Bacteria in beach sands: an emerging challenge in protecting coastal water quality and bather health

Abstract

To protect bather health at recreational beaches, fecal indicator bacterial standards are used to monitor water quality, and waters exceeding the standards are subsequently closed to bathers. However beachgoers are also in contact with beach sands, the sanitary quality of which is not included within beach monitoring programs. In fact, sands and sediments provide habitat where fecal bacterial populations may persist, and in some cases grow, in the coastal zone. Specific pathogens are less well studied in beach sands and sediments, but there is a body of evidence that they too may persist in these environments. This paper reviews the current state of knowledge regarding the abundance and distribution of fecal indicator bacteria and pathogens in beach sands of diverse climatological regions, and at beaches subjected to varied levels of anthropogenic impact. In all regions fecal indicator bacteria are nearly ubiquitous in beach sands, and similar relationships emerge among fecal indicator abundance in dry sand, submerged sands, and water. Taken together, these studies contextualize a potential public health issue and identify research questions that must be addressed in order to support future policy decisions.

Figure 1. Pathways of fecal indicator bacteria (FIB) into and out of beach sands

(A) Runoff: Precipitation causes diffuse land-based runoff that concentrates FIB from urban areas (roadways, parking lots, gutters, lawns, pets), agriculture (overflow of animal waste), or feces from wildlife in the watershed into stormwater. Stormwater flows through local waterways or runs directly over beach sands into the intertidal zone. (B) Aging Infrastructure: In urban areas with combined sewer overflows, heavy precipitation delivers a mix of urban runoff and raw sewage to beach sands and/or coastal waters, depending on outfall location and tidal stage. Leaky sewer infrastructure, failed septic systems and buried drainage pipes in the coastal zone may also be sources of FIB to beach sands. (C) Swash zone: Periodic tidal rewetting enables FIB deposited in dry sands to persist or regrow, and waves may deliver FIB from the water column into the upper intertidal sands. (D) Exchange: Resuspension of sand into water by tidal or wind-driven waves may redistribute bacteria from sand to water; humans are then exposed to these bacteria when bathing.
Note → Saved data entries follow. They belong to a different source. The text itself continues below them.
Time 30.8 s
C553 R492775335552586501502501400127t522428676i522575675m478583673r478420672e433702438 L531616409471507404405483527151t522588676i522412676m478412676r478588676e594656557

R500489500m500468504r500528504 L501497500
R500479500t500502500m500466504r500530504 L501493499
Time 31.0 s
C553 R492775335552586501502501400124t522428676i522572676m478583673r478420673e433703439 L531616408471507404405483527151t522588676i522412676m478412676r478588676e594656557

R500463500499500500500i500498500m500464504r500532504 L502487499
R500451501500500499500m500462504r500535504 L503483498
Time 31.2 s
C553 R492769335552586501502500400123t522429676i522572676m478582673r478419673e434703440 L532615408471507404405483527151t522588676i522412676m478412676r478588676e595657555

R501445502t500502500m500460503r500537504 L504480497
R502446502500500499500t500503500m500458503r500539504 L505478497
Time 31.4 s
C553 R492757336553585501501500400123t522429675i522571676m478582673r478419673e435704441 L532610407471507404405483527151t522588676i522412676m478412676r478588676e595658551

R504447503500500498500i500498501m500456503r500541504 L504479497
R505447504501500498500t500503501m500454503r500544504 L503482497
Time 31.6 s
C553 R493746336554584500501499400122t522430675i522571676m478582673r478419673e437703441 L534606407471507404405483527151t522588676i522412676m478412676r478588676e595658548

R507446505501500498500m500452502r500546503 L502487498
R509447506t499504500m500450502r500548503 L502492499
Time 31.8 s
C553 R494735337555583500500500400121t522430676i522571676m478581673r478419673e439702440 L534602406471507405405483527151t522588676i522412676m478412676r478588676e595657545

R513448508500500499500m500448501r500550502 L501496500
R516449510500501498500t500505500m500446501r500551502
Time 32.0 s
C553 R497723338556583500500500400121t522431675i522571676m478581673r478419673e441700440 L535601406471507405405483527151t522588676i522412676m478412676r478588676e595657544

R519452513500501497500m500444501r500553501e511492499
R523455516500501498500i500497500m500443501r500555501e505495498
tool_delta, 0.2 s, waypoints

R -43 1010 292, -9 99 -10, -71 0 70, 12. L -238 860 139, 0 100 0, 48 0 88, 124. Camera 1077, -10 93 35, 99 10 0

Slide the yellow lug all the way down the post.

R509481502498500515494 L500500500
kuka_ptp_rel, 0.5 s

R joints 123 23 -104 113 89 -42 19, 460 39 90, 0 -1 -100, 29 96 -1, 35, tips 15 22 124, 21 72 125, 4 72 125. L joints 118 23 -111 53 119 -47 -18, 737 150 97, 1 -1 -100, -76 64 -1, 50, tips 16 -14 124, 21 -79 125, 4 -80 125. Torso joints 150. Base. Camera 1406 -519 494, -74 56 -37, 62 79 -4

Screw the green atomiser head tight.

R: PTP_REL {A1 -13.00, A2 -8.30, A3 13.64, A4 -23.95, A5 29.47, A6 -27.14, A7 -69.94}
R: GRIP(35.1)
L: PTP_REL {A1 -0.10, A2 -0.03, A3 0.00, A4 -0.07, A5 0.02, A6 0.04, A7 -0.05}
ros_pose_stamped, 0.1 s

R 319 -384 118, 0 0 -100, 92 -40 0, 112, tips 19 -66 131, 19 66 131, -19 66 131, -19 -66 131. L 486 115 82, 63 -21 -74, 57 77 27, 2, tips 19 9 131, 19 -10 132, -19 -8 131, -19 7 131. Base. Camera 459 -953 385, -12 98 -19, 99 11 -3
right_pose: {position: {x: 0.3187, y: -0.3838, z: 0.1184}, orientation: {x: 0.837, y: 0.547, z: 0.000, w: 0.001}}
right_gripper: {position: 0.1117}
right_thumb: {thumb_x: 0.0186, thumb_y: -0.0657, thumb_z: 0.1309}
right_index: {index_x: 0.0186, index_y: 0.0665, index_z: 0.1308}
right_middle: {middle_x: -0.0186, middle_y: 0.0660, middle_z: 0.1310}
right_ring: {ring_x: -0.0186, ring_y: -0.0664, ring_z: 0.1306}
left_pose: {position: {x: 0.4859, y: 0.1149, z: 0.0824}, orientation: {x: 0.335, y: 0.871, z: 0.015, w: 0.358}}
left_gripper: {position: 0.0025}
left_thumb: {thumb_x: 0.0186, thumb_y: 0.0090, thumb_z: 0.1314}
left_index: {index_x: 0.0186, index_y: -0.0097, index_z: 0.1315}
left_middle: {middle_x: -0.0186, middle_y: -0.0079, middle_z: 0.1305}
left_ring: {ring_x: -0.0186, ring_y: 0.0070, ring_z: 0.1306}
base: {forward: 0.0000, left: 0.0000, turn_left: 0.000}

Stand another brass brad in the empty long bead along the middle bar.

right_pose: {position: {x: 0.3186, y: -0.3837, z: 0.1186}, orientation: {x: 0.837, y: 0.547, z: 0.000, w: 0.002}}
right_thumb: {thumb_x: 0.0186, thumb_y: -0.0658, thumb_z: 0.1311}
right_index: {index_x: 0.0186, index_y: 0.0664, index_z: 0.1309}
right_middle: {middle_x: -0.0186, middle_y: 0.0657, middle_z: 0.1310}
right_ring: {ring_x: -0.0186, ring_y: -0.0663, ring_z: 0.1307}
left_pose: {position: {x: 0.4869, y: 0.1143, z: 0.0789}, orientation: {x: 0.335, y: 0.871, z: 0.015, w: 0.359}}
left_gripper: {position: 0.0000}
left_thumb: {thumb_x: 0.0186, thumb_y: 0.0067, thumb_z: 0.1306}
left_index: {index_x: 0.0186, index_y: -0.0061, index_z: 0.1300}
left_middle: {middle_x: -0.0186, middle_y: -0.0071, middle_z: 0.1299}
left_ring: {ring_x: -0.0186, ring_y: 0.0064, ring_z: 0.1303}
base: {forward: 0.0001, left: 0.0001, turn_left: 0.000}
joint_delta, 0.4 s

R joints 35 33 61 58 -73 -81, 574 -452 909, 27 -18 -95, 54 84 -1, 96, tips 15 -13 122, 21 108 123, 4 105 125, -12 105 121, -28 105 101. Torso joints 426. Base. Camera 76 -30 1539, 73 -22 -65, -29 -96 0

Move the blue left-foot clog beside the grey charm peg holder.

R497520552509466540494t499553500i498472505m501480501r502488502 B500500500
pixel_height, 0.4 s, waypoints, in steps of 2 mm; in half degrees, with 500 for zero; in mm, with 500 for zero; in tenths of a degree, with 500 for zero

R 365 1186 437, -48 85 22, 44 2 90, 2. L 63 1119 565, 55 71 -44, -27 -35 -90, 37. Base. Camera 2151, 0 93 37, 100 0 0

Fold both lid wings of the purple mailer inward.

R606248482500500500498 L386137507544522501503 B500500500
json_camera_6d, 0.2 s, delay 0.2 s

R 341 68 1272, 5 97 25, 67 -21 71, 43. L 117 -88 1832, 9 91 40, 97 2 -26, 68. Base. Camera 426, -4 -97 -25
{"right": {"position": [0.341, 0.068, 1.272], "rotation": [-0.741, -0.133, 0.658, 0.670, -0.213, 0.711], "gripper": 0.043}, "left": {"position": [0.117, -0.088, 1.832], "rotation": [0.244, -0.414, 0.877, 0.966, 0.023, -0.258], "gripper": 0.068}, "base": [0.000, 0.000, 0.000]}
Likewise, deposition of particulate matter may introduce or return bacteria to the sand. Accretion of sands could bury FIB-rich sands at the beach, and erosion could alternately expose or relocate contaminated sands along the beach. (E) Water: Residence time of water at the beach may quickly remove or alternately retain bacteria near shore; thus, local hydrography and wind direction contribute to rates of removal or retention. (F) Fecal events: Animals (birds, dogs, wildlife, humans) on the beach may directly introduce FIB to sands, which can subsequently be redistributed over a greater area of beach by pedestrian traffic or weather events. (G) Additional Refugia: Wrack, harboring robust bacterial populations seeded from land-based runoff or surfzone water, may shed FIB to sand or water during high tides.